Hester was too much startled to retain the violent indignation and offence of her first impulse. She was overwhelmed with pity and horror.

"Cousin Edward," she said, "you do not mean all that. You did not come here to insult me. You must have had some other thought. You must be very unhappy somehow, and troubled, and distressed to speak as you are doing now. It comes out of yourself, it is not anything about me."

"Oh, yes, it is something about you," he said with a laugh. Then after a pause, "But you have some insight all the same. No. I'll tell you what it is; it is money, money, Hester – that is what we all want. If you had it you would no more marry Harry than old Rule; if I had it – And the thing clear is that I must have it," said Edward, breaking off abruptly. "I can't wait."

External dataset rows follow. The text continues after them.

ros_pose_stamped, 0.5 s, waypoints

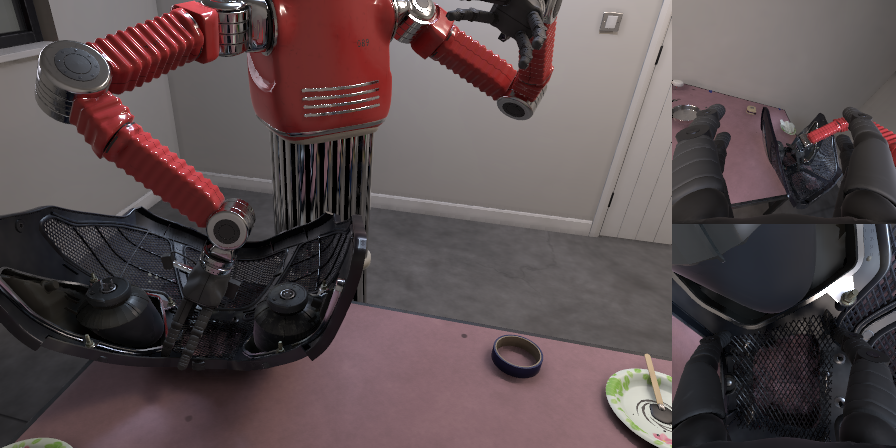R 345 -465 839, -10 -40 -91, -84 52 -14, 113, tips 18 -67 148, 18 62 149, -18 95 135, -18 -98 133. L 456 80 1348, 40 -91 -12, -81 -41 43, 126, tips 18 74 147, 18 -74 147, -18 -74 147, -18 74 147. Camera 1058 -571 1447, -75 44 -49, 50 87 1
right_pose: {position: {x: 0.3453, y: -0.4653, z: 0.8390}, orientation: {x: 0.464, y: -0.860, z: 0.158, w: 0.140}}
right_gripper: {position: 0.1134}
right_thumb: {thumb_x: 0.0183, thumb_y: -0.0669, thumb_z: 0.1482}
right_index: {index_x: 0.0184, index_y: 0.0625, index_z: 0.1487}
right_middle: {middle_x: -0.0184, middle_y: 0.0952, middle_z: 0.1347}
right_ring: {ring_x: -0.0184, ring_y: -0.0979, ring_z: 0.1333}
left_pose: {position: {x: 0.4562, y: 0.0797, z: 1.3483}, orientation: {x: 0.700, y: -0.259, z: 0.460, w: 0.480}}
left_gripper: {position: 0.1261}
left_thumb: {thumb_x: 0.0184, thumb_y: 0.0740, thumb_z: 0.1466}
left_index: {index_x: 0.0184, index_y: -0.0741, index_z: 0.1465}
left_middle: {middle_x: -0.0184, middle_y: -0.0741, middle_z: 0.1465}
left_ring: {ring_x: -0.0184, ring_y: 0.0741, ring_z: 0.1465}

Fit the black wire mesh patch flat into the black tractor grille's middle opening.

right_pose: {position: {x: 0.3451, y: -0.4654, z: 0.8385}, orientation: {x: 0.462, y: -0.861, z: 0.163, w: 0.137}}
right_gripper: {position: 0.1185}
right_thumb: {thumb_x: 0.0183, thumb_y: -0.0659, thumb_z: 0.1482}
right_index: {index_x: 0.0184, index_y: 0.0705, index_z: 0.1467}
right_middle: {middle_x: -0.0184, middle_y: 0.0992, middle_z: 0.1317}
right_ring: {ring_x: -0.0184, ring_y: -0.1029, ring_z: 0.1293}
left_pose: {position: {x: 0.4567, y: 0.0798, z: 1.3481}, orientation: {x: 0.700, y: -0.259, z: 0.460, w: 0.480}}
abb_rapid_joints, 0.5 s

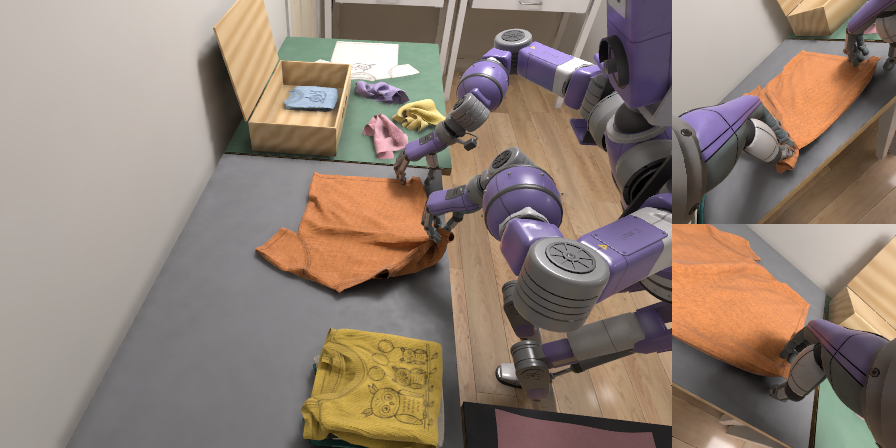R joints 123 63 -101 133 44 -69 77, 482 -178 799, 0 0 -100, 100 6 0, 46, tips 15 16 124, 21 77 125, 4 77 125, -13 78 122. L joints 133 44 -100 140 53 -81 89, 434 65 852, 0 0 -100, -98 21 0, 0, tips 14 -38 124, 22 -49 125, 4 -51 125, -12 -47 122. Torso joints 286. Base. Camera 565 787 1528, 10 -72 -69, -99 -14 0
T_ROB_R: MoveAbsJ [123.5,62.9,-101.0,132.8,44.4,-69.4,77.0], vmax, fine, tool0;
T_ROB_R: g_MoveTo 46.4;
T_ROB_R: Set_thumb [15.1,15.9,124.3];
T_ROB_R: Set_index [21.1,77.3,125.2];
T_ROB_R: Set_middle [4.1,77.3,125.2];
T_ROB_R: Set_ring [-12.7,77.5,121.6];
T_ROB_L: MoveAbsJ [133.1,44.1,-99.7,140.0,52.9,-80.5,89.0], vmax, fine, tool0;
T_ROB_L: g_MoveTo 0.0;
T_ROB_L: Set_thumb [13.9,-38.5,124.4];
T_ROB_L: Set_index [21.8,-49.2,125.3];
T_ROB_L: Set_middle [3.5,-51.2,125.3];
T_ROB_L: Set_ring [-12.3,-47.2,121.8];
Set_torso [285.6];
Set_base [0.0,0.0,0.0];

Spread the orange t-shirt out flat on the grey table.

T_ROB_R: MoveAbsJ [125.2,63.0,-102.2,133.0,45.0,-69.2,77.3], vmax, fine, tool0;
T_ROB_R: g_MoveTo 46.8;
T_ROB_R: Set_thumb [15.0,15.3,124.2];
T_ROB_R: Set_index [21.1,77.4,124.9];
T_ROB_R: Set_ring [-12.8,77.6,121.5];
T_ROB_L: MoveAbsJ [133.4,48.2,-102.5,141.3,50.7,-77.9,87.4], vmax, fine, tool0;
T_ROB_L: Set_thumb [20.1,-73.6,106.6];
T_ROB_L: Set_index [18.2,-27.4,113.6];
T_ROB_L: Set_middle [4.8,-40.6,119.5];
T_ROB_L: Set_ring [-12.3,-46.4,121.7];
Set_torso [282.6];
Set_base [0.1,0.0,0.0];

Hester went home very much bewildered, outraged by all he said, yet more sorry than angry. He had not made any reply to her appeal for his confidence, yet she knew that she was right – that it was out of a troubled and miserable heart that he had spoken, not merely out of wounded feeling on the subject of herself. She did not know whether he understood what she said to him on the subject of Harry, or if that penetrated his mind at all; but she went home at once more miserable and more interested than she thought she had ever been in her life. Had not she too drawn some conclusion of the same kind from her own experiences, from the atmosphere of the Vernonry so full of ingratitude, unkindness, and all uncharitableness? She came very slowly home, and took no notice of the way in which Mildmay Vernon squinted at her from his corner, and the Miss Ridgways waved their hands from the window. Harry then had not come home with her. "I knew he was not such a fool," the male observer said to himself, and the sisters laughed and talked in quite an outburst of gaiety for some time after. "Harry Vernon think of that girl! of course he did not. Who would? so ill brought up, with such manners, and hair that is nearly red," they said.

CHAPTER XVI.
WALKS AND TALKS

"They tell me you are to be congratulated, Hester," said old Captain Morgan.

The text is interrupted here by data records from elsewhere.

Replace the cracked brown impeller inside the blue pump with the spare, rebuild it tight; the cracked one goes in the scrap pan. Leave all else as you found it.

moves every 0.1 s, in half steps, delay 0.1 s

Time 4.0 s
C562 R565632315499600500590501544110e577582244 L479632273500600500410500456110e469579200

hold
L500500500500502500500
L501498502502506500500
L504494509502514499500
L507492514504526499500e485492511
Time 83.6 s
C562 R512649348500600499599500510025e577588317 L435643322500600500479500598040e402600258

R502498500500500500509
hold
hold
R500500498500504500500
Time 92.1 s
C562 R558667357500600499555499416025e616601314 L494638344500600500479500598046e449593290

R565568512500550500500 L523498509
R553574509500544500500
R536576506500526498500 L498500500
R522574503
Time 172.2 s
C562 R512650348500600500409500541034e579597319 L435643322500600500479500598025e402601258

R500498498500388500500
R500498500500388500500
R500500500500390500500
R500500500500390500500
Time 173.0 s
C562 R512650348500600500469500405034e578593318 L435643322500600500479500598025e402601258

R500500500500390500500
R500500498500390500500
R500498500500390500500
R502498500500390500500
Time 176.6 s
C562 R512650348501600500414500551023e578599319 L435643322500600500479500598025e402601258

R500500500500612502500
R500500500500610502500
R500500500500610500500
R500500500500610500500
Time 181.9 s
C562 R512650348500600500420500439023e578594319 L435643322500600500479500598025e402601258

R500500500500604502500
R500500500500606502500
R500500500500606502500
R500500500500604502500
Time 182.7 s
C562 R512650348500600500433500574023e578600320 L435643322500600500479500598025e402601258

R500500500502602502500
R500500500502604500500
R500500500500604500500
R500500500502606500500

She had met him taking his evening walk, and in that and in his aspect altogether there was something altogether despondent – a depression and air of weakness which was not common with the old man. She had not gone with him for some days, and perhaps he had felt the desertion. The first thing Hester did was to draw his hand within her arm.

"You are tired," she said.

"Not very. I am a silly old fellow and always go too far. I have been thinking of you, my dear; and if you are to be congratulated – "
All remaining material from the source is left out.